A ocasião bastou para que o oportunismo da ministra Patricia Bullrich e do governador Ignacio Torres acusaram o lonko de apologia do delito, sem qualquer denúncia formal, ao mesmo tempo em que o governador fazia batidas barbarizando lof[ix] mapuches em Chubut.

Seis dias depois do lançamento do livro, o porta-voz presidencial, hoje prefeito eleito da Cidade Autônoma de Buenos Aires, Manuel Adorni, deu a conhecer a inclusão da RAM na lista das organizações terroristas como uma decisão do poder executivo, quando o procedimento legal exige uma posição do poder legislativo. No entanto, nenhum processo judicial foi aberto contra seu militante mais público, Facundo Jones Huala.

Ante a preocupação manifestada por seus advogados, o governo confirmou que não havia qualquer processo aberto contra ele. Porém, um mês atrás, o lonko foi convocado para uma audiência judicial na qual foi informado que estava sendo investigado após uma acusação feita em abril, mas que o caso seria mantido em sigilo enquanto durasse a investigação, e que haveria uma nova audiência no dia 12 de junho.

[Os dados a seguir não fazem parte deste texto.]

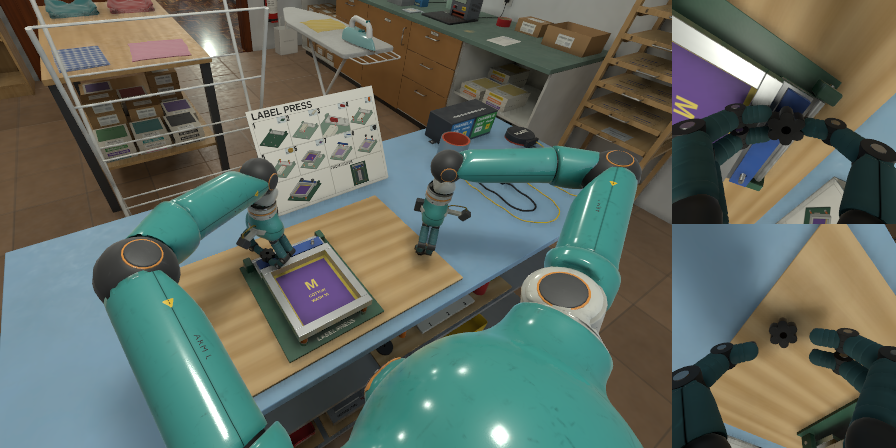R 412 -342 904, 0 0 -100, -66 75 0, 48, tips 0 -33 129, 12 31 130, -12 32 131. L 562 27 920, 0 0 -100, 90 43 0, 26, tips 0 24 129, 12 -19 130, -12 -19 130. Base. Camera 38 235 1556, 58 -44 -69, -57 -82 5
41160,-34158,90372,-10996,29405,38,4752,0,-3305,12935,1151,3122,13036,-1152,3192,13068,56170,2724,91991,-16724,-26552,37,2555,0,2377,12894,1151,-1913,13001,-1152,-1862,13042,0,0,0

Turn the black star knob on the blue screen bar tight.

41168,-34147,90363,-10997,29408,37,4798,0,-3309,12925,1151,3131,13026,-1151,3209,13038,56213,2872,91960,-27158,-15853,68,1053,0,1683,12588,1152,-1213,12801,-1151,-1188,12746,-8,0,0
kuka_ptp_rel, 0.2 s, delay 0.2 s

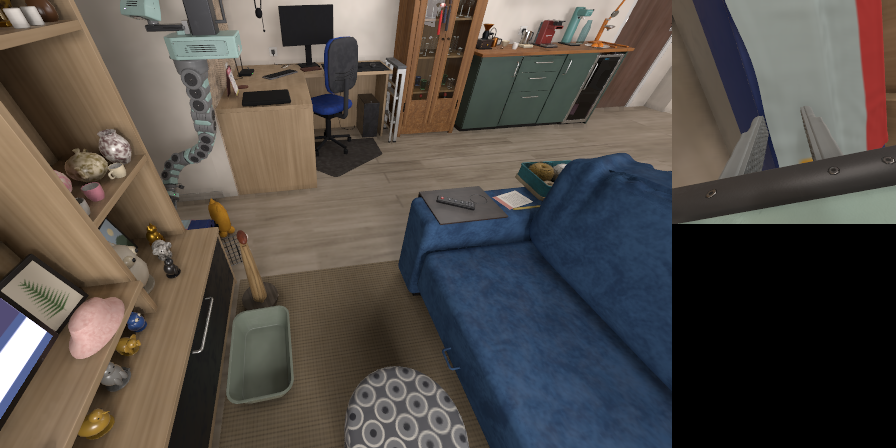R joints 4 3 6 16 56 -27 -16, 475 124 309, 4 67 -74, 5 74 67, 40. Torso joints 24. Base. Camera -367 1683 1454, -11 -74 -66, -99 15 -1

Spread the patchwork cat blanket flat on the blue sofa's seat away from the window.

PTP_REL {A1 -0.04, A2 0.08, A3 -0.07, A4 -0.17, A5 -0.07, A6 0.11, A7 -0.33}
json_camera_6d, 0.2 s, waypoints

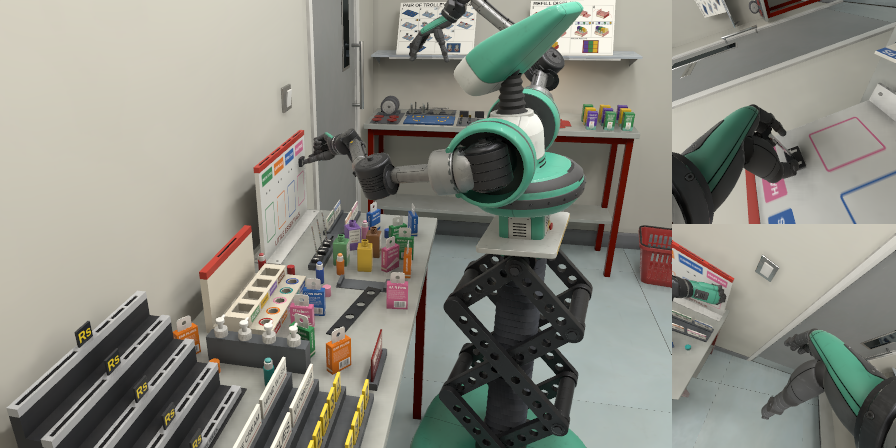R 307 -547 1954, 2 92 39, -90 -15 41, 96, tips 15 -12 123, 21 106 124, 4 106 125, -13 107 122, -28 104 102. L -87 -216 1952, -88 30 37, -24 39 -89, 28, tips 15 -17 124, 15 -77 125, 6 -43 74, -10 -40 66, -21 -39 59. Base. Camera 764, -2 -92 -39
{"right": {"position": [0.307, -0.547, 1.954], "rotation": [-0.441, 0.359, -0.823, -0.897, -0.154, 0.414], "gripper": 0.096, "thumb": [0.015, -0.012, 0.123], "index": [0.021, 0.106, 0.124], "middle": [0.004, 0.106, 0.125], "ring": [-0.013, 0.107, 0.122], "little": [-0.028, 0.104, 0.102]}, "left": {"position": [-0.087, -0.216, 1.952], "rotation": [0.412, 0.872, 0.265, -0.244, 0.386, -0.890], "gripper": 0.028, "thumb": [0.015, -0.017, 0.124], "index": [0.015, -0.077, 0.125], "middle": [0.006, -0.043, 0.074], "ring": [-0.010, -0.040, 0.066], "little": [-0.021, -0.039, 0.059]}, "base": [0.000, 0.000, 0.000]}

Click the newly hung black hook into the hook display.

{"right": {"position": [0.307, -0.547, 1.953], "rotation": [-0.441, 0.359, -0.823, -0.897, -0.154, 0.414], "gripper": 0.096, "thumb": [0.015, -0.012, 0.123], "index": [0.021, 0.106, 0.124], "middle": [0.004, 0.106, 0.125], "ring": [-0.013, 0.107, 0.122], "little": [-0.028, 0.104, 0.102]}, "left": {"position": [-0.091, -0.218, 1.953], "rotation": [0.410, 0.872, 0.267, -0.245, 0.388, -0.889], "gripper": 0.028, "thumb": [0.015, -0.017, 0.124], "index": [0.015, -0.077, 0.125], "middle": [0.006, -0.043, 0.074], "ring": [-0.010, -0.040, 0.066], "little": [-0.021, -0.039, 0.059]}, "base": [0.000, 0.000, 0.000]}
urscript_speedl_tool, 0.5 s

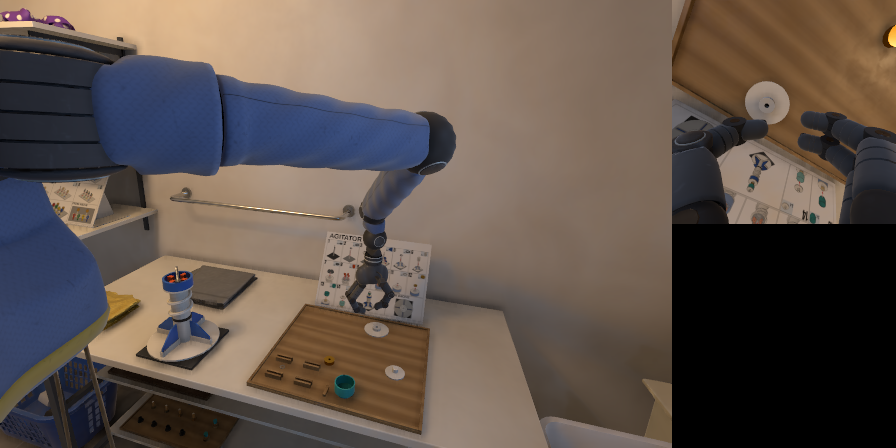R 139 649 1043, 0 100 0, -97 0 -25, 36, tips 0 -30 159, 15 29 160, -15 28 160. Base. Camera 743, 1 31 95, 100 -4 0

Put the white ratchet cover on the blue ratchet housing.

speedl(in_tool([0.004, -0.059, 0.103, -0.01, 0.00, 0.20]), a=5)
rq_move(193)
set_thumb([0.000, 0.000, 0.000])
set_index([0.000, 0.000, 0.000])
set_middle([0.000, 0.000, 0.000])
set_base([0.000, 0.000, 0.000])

Não apenas ele, mas também sua mãe foi objeto de trabalho de inteligência do Estado. E, na noite do dia 8, sem acusação formal, 4 dias antes da anunciada audiência, Facundo Jones Huala foi detido para sua surpresa, quando estava se preparando para voltar ao campo, onde está seu domicílio. Foi transladado a Furiloche, para uma sede policial cercada com tapumes de ferro, frente os quais se postou sua mãe.

Foi realizada a audiência que devia ser pública e não foi. Nela foram expostas as acusações de “intimidação pública, incitação à violência coletiva, apologia do crime e associação criminosa”, segundo a denúncia da ministra Patricia Bullrich. O juiz de Bariloche Ezequiel Andreani ditou a prisão preventiva de 90 dias, para a que o lonko será transladado para o cárcere de Rawson, localizado a mais de mil quilómetros de onde mora sua família.

Ontem, durante a mobilização em Furiloche contra a proscrição e encarceramento da ex-presidenta, uma senhora idosa foi entrevistada na rua pela TV C5N. Ela disse: “a situação é muito grave, prenderam o lonko Facundo Jones Huala, de aqui, e sabe por quê?”. Não esperou a resposta da entrevistadora. “Ele escreveu um livro”. Essa senhora entendeu o tamanho da barbárie do Estado argentino. As poesias não apenas foram tratadas como prova, senão que são, em si mesmas, crime perpetrado pelo lutador.

Sabemos que o Estado argentino, assim como o chileno, usurpara o território mapuche, para colocá-lo a disposição para extração de matérias primas de exportação. Entregou essas terras para latifundiários e transnacionais. Para isso, exterminou e escravizou os moradores. Os mapuche como Jones Huala, conscientes de suas responsabilidades para com essa terra, combatem contra aqueles que a destroem, com todos os meios de que dispõe… inclusive com poemas.

Longa vida ao povo mapuche! Liberdade ao lonko Facundo Jones Huala! Longa vida à poesia revolucionária!

*Silvia Beatriz Adoue é doutora em Letras pela Universidade de São Paulo (USP).


[i] Autoridade política e social mapuche.

[ii] Conhecida como Bariloche.

[iii] Território mapuche ao Leste da cordilheira dos Andes.

[iv] Combatente.

[v] Território mapuche ao Oeste da cordilheira dos Andes.

[vi] Literalmente, Rio do Céu, que os colonizadores batizaram como Río Bueno.

[vii] Autoridade espiritual mapuche.

[viii] Para quem quiser conferir o que foi falado nesse encontro, aqui está o vídeo completo: https://www.youtube.com/watch?v=r2lhA0983mw

[ix] Unidades territoriais habitadas por famílias ampliadas.